Musnad Penduduk Syam
Musnad Ahmad | Hadits No. : 16644
حَدَّثَنَا الضَّحَّاكُ بْنُ مَخْلَدٍ عَنْ عَبْدِ الْوَاحِدِ بْنِ نَافِعٍ الْكَلَاعِيِّ مِنْ أَهْلِ الْبَصْرَةِ قَالَ مَرَرْتُ بِمَسْجِدٍ بِالْمَدِينَةِ فَأُقِيمَتْ الصَّلَاةُ فَإِذَا شَيْخٌ فَلَامَ الْمُؤَذِّنَ وَقَالَ أَمَا عَلِمْتَ أَنَّ أَبِي أَخْبَرَنِيأَنَّ رَسُولَ اللَّهِ صَلَّى اللَّهُ عَلَيْهِ وَسَلَّمَ كَانَ يَأْمُرُ بِتَأْخِيرِ هَذِهِ الصَّلَاةِ قَالَ قُلْتُ مَنْ هَذَا الشَّيْخُ قَالُوا هَذَا عَبْدُ اللَّهِ بْنُ رَافِعِ بْنِ خَدِيجٍ
Terjemahan: Telah menceritakan kepada kami {Adl Dhahak bin Makhlad} dari {Abdul Wahid bin Nafi’ Al Kala’i} dari penduduk Bashrah ia berkata, “Saya melewati Masjid di Madinah, lalu Iqamah dikumandangkan.

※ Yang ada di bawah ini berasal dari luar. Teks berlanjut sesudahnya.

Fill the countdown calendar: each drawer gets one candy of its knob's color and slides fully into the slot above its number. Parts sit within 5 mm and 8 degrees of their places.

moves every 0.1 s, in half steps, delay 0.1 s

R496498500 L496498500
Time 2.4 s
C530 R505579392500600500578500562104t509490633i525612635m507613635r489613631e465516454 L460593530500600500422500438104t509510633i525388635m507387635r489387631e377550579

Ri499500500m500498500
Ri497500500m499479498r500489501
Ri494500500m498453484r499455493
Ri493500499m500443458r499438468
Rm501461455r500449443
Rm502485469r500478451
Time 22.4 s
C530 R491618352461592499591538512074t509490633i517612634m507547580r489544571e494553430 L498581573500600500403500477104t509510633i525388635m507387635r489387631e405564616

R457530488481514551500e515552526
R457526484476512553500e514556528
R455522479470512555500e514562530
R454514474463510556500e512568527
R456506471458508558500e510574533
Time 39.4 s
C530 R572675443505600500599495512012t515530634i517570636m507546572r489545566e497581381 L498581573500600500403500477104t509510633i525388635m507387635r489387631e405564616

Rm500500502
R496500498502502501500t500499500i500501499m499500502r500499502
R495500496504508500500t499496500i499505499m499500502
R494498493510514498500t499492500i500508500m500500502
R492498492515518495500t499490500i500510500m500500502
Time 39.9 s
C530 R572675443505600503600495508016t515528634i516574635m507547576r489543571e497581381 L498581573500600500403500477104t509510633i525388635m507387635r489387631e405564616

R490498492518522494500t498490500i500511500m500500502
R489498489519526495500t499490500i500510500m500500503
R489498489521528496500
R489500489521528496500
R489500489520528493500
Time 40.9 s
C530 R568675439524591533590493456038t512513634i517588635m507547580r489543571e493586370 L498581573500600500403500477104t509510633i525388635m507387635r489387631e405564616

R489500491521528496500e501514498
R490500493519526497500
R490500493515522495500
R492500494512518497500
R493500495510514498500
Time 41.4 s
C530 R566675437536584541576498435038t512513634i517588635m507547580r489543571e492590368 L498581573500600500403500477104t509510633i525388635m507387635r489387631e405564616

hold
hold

Tiba-tiba ada orang tua yang mencela sang muadzin seraya berkata, “Tidakkah kamu mengetahui bahwa {bapakku} telah mengabarkan kepadaku bahwasanya Rasulullah saw. memerintahkan untuk mengakhirkan shalat ini?” Abdul Wahid berkata, “Lalu saya berkata, “Siapakah orang tua ini?” mereka menjawab, “Ini adalah {Abdullah bin Rafi’ bin Khadij}.”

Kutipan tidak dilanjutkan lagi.